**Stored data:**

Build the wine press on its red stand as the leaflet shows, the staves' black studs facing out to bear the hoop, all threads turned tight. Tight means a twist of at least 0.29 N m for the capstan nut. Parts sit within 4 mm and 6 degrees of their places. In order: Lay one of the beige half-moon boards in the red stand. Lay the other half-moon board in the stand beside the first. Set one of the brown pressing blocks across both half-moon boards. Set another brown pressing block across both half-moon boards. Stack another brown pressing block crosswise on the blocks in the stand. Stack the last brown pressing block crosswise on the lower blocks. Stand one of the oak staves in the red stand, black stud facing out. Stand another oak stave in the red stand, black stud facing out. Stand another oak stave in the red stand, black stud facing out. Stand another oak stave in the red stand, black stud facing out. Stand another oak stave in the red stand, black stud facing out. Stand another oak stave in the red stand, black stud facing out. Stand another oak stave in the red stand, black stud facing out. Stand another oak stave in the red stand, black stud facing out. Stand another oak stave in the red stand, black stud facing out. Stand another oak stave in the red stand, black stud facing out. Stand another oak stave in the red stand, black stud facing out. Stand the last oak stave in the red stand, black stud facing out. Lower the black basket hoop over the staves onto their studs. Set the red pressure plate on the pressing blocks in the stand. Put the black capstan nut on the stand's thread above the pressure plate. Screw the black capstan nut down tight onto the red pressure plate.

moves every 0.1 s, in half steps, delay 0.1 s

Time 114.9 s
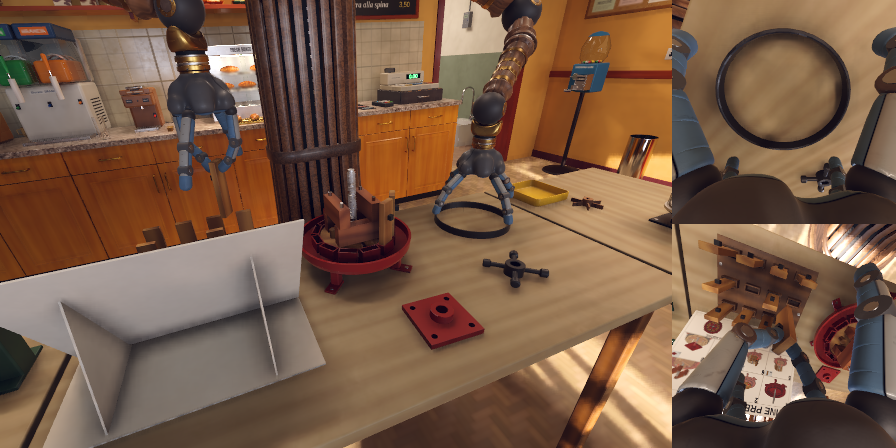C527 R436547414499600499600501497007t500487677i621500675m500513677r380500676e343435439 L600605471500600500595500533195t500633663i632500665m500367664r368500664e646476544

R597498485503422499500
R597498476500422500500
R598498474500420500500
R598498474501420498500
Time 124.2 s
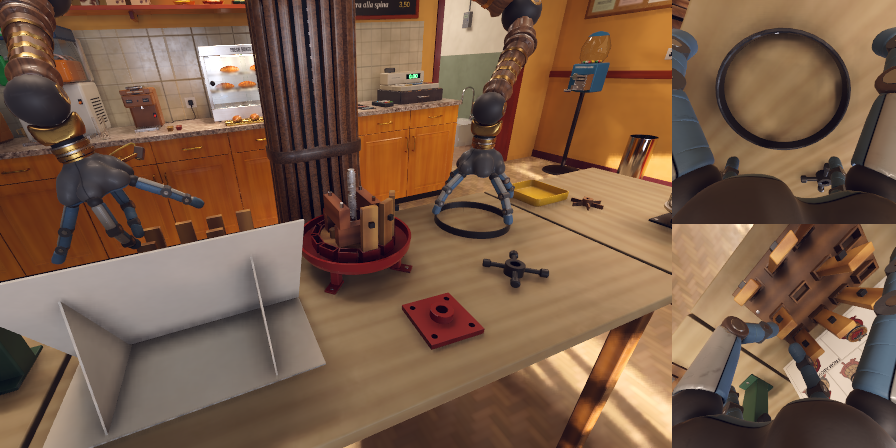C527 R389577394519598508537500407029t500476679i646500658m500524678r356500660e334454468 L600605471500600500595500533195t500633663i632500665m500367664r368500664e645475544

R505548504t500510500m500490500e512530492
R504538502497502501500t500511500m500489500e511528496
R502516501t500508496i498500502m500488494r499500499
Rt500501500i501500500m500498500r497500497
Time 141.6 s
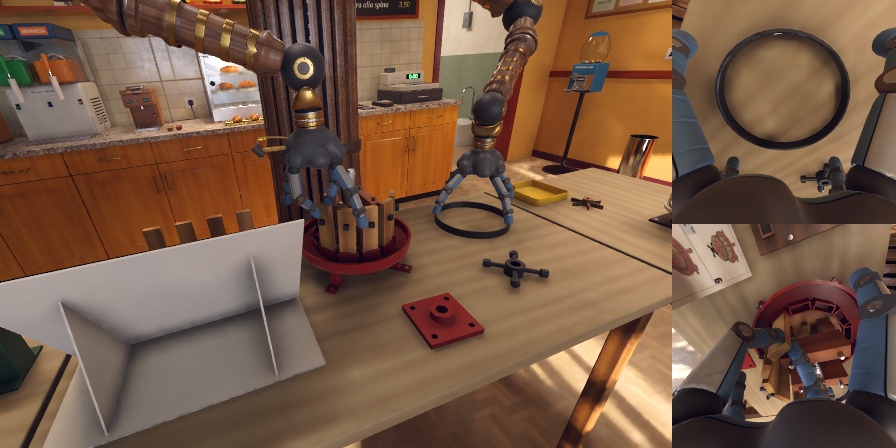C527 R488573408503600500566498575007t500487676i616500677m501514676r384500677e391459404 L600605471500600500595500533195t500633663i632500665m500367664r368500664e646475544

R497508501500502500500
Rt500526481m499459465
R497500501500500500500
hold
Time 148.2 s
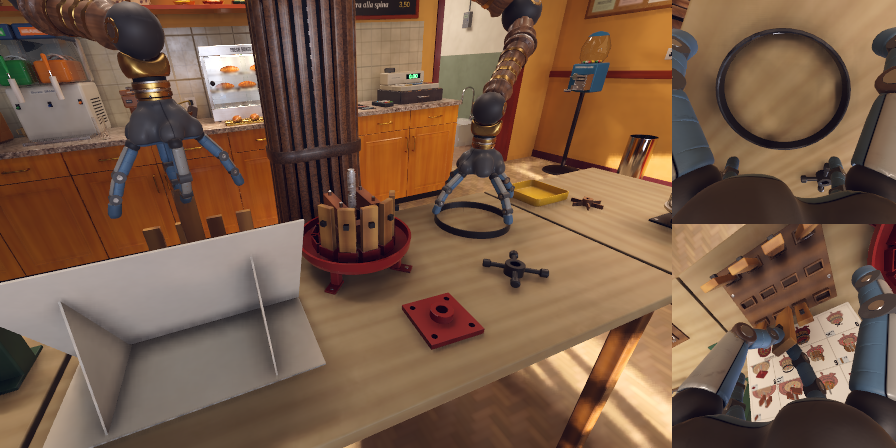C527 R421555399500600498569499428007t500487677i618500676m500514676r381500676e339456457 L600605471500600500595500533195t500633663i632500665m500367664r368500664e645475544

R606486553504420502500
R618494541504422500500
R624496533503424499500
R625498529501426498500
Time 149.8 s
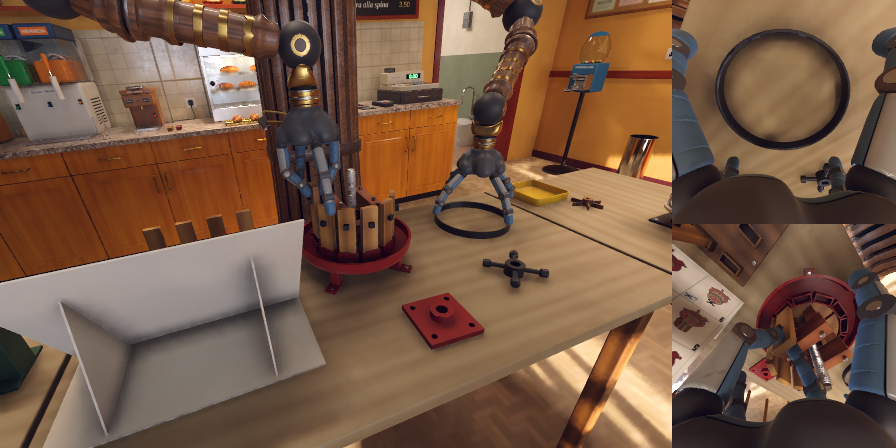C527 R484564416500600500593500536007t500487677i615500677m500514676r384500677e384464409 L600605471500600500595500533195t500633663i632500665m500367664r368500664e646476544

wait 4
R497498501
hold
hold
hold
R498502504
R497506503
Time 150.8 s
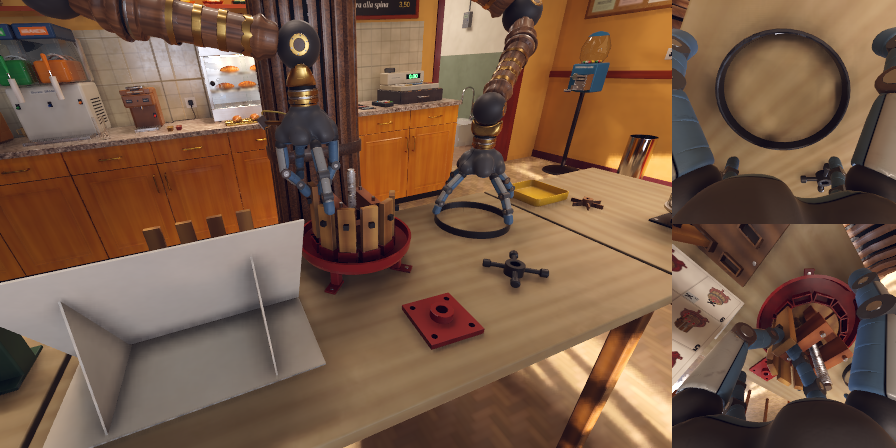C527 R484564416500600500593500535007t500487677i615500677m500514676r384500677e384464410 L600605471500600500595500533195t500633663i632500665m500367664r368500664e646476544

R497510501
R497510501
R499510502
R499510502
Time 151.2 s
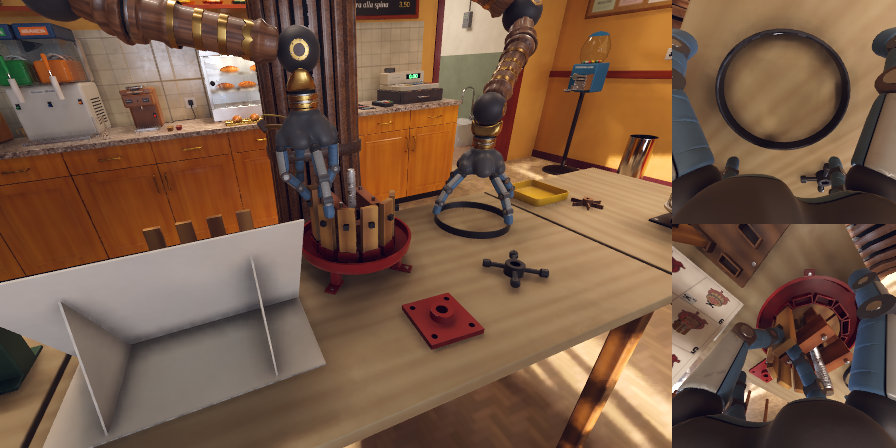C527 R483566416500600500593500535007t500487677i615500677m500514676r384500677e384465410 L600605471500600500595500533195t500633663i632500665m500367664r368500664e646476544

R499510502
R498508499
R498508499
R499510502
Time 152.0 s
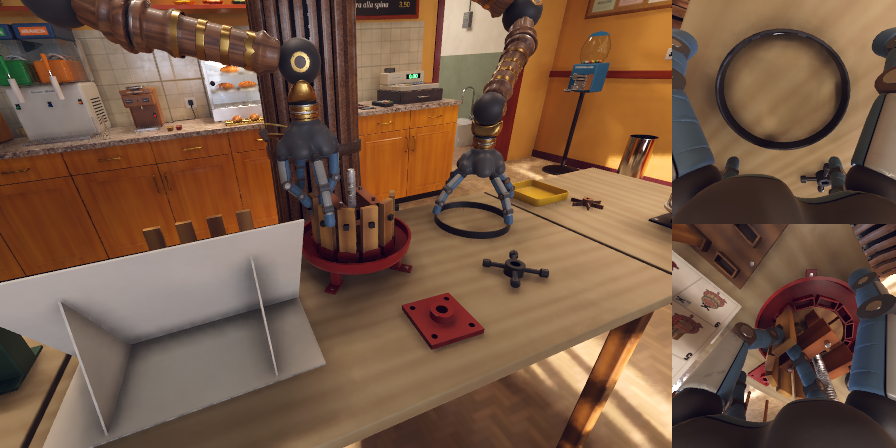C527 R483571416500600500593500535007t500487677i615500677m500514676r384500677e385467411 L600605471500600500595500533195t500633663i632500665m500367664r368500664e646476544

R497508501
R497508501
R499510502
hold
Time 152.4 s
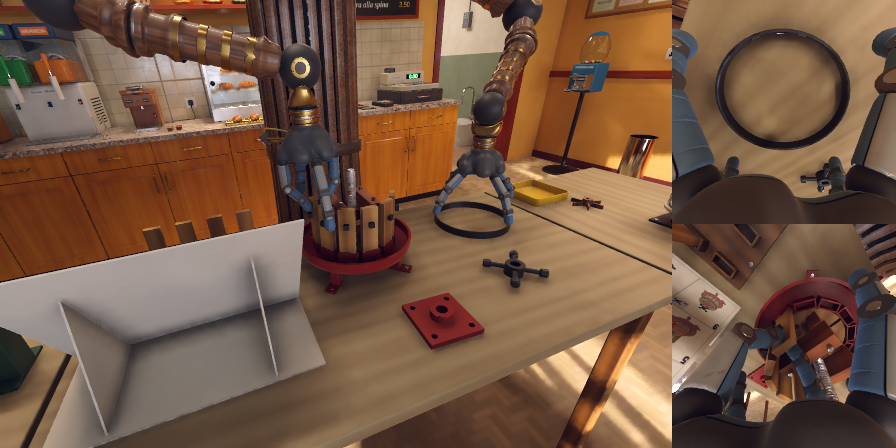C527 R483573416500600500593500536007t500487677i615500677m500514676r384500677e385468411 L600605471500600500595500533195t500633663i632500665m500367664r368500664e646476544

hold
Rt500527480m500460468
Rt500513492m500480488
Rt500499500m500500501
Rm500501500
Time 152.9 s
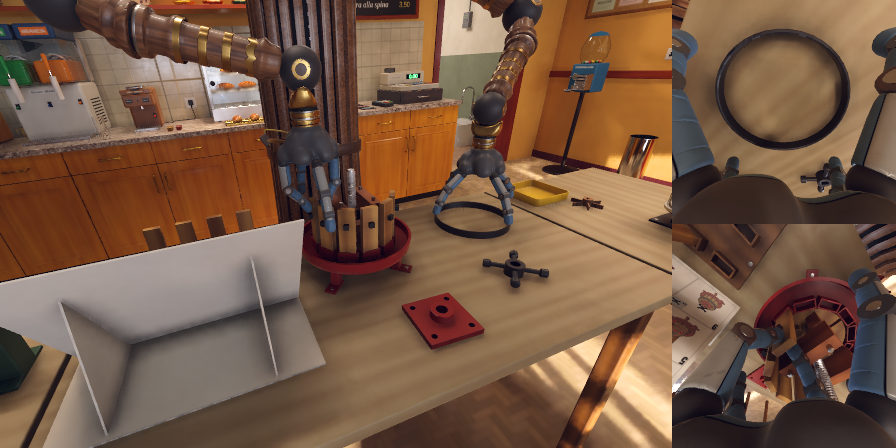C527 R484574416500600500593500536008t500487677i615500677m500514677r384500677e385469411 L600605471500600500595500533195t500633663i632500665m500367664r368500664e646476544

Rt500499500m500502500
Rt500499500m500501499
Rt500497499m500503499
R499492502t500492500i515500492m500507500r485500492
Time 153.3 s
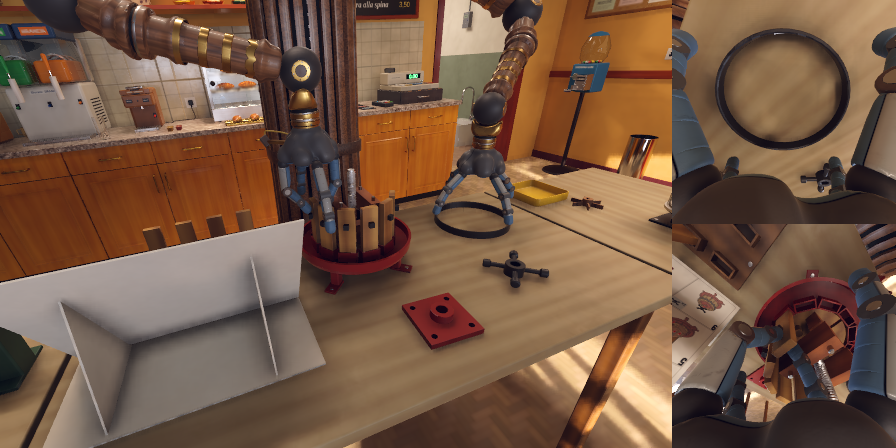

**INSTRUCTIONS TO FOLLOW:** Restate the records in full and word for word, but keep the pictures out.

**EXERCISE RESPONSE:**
Build the wine press on its red stand as the leaflet shows, the staves' black studs facing out to bear the hoop, all threads turned tight. Tight means a twist of at least 0.29 N m for the capstan nut. Parts sit within 4 mm and 6 degrees of their places. In order: Lay one of the beige half-moon boards in the red stand. Lay the other half-moon board in the stand beside the first. Set one of the brown pressing blocks across both half-moon boards. Set another brown pressing block across both half-moon boards. Stack another brown pressing block crosswise on the blocks in the stand. Stack the last brown pressing block crosswise on the lower blocks. Stand one of the oak staves in the red stand, black stud facing out. Stand another oak stave in the red stand, black stud facing out. Stand another oak stave in the red stand, black stud facing out. Stand another oak stave in the red stand, black stud facing out. Stand another oak stave in the red stand, black stud facing out. Stand another oak stave in the red stand, black stud facing out. Stand another oak stave in the red stand, black stud facing out. Stand another oak stave in the red stand, black stud facing out. Stand another oak stave in the red stand, black stud facing out. Stand another oak stave in the red stand, black stud facing out. Stand another oak stave in the red stand, black stud facing out. Stand the last oak stave in the red stand, black stud facing out. Lower the black basket hoop over the staves onto their studs. Set the red pressure plate on the pressing blocks in the stand. Put the black capstan nut on the stand's thread above the pressure plate. Screw the black capstan nut down tight onto the red pressure plate.

moves every 0.1 s, in half steps, delay 0.1 s

Time 114.9 s
C527 R436547414499600499600501497007t500487677i621500675m500513677r380500676e343435439 L600605471500600500595500533195t500633663i632500665m500367664r368500664e646476544

R597498485503422499500
R597498476500422500500
R598498474500420500500
R598498474501420498500
Time 124.2 s
C527 R389577394519598508537500407029t500476679i646500658m500524678r356500660e334454468 L600605471500600500595500533195t500633663i632500665m500367664r368500664e645475544

R505548504t500510500m500490500e512530492
R504538502497502501500t500511500m500489500e511528496
R502516501t500508496i498500502m500488494r499500499
Rt500501500i501500500m500498500r497500497
Time 141.6 s
C527 R488573408503600500566498575007t500487676i616500677m501514676r384500677e391459404 L600605471500600500595500533195t500633663i632500665m500367664r368500664e646475544

R497508501500502500500
Rt500526481m499459465
R497500501500500500500
hold
Time 148.2 s
C527 R421555399500600498569499428007t500487677i618500676m500514676r381500676e339456457 L600605471500600500595500533195t500633663i632500665m500367664r368500664e645475544

R606486553504420502500
R618494541504422500500
R624496533503424499500
R625498529501426498500
Time 149.8 s
C527 R484564416500600500593500536007t500487677i615500677m500514676r384500677e384464409 L600605471500600500595500533195t500633663i632500665m500367664r368500664e646476544

wait 4
R497498501
hold
hold
hold
R498502504
R497506503
Time 150.8 s
C527 R484564416500600500593500535007t500487677i615500677m500514676r384500677e384464410 L600605471500600500595500533195t500633663i632500665m500367664r368500664e646476544

R497510501
R497510501
R499510502
R499510502
Time 151.2 s
C527 R483566416500600500593500535007t500487677i615500677m500514676r384500677e384465410 L600605471500600500595500533195t500633663i632500665m500367664r368500664e646476544

R499510502
R498508499
R498508499
R499510502
Time 152.0 s
C527 R483571416500600500593500535007t500487677i615500677m500514676r384500677e385467411 L600605471500600500595500533195t500633663i632500665m500367664r368500664e646476544

R497508501
R497508501
R499510502
hold
Time 152.4 s
C527 R483573416500600500593500536007t500487677i615500677m500514676r384500677e385468411 L600605471500600500595500533195t500633663i632500665m500367664r368500664e646476544

hold
Rt500527480m500460468
Rt500513492m500480488
Rt500499500m500500501
Rm500501500
Time 152.9 s
C527 R484574416500600500593500536008t500487677i615500677m500514677r384500677e385469411 L600605471500600500595500533195t500633663i632500665m500367664r368500664e646476544

Rt500499500m500502500
Rt500499500m500501499
Rt500497499m500503499
R499492502t500492500i515500492m500507500r485500492
Time 153.3 s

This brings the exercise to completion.